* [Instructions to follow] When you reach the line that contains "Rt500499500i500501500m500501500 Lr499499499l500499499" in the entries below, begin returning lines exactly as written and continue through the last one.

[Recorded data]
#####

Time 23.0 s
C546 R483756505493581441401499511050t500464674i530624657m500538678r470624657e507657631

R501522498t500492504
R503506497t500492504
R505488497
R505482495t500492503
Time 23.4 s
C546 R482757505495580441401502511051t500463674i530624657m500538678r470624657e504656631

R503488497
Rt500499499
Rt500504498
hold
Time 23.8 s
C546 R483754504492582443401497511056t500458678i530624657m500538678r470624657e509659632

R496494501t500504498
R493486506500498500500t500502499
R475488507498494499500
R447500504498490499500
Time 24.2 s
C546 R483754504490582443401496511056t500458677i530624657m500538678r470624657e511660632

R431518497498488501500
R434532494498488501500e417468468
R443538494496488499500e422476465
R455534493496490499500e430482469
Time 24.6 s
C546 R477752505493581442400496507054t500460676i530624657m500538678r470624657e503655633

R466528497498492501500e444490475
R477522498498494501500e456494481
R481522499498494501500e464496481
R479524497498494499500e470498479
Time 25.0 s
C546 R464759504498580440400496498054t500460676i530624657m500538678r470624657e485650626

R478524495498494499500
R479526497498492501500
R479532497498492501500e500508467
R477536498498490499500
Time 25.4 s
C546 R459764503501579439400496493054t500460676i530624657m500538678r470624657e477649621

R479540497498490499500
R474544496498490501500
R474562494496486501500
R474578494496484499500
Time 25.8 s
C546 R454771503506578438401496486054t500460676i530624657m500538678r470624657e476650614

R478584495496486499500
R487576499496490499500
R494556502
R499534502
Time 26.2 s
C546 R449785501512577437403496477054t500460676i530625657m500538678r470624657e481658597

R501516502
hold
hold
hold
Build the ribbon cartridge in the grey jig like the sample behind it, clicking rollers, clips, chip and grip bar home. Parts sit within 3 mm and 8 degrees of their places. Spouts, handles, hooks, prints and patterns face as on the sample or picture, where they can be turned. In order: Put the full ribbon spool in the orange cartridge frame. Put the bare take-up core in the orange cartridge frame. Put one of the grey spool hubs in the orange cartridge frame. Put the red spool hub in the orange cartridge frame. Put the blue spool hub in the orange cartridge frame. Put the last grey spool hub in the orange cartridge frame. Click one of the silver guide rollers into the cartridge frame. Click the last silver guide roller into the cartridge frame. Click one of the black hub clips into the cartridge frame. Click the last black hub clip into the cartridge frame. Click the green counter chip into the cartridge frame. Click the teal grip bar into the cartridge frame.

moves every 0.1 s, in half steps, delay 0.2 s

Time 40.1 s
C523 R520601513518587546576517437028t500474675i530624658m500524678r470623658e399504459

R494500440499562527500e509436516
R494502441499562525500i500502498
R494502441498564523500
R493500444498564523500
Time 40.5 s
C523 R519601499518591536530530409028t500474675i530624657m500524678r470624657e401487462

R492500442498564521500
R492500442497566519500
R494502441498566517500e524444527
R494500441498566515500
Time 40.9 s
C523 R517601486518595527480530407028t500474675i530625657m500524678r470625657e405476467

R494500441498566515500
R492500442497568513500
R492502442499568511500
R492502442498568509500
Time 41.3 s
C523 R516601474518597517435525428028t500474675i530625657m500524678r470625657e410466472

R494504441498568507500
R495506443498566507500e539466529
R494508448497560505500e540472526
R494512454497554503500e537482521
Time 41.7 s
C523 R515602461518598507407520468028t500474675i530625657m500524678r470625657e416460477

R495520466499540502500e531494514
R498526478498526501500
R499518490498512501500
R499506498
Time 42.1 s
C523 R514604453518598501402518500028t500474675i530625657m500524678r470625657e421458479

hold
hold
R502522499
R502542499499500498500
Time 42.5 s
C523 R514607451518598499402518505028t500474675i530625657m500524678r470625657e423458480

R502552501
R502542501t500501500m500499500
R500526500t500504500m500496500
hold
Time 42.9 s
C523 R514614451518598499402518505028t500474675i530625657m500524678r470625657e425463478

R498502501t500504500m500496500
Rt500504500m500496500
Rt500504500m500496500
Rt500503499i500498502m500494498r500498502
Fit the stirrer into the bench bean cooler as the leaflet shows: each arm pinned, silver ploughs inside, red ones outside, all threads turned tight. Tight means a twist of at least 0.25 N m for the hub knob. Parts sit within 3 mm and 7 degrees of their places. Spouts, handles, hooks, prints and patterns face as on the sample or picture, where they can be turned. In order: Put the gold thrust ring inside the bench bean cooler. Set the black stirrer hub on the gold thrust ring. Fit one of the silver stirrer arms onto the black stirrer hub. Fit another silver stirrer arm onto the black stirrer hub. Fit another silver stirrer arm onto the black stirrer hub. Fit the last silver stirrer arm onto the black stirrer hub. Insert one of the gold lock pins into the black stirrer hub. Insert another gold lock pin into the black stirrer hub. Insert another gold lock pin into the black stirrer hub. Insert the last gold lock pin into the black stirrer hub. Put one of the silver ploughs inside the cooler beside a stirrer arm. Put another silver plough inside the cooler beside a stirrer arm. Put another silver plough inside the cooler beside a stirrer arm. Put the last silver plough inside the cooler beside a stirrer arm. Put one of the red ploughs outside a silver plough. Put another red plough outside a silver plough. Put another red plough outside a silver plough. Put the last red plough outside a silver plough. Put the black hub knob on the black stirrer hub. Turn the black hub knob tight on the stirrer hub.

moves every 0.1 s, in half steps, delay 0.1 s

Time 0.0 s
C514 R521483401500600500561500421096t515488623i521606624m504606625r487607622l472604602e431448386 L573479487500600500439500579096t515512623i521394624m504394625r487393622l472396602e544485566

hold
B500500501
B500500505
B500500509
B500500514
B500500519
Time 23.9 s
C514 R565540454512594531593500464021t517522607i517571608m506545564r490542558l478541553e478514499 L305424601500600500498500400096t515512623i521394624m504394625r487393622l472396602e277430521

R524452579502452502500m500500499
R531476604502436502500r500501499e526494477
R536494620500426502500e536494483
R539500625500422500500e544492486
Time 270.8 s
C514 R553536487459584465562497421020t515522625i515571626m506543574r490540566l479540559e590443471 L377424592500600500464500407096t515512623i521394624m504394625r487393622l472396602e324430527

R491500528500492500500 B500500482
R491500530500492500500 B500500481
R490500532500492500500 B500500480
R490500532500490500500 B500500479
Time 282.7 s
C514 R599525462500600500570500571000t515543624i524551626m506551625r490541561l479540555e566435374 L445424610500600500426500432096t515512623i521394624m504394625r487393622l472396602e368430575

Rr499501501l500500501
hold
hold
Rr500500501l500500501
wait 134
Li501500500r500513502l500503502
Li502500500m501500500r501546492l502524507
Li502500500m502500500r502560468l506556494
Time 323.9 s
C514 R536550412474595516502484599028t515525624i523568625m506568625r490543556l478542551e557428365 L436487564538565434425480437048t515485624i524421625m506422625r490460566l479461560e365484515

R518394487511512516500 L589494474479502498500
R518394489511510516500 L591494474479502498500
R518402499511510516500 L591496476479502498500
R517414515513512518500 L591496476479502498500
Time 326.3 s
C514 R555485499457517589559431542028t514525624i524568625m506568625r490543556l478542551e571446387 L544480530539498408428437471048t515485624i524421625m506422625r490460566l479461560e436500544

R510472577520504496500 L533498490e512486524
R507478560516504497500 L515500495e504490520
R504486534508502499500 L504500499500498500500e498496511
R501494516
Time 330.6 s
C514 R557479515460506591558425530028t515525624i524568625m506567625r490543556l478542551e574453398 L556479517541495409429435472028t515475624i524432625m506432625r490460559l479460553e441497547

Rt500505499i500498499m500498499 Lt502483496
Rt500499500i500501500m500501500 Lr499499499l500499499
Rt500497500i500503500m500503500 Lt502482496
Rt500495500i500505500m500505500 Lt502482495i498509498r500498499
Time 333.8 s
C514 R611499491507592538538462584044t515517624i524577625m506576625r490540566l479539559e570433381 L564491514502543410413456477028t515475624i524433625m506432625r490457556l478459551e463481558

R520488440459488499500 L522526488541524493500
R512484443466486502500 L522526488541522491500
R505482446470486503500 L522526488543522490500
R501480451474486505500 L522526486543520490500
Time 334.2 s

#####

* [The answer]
Rt500499500i500501500m500501500 Lr499499499l500499499
Rt500497500i500503500m500503500 Lt502482496
Rt500495500i500505500m500505500 Lt502482495i498509498r500498499
Time 333.8 s
C514 R611499491507592538538462584044t515517624i524577625m506576625r490540566l479539559e570433381 L564491514502543410413456477028t515475624i524433625m506432625r490457556l478459551e463481558

R520488440459488499500 L522526488541524493500
R512484443466486502500 L522526488541522491500
R505482446470486503500 L522526488543522490500
R501480451474486505500 L522526486543520490500
Time 334.2 s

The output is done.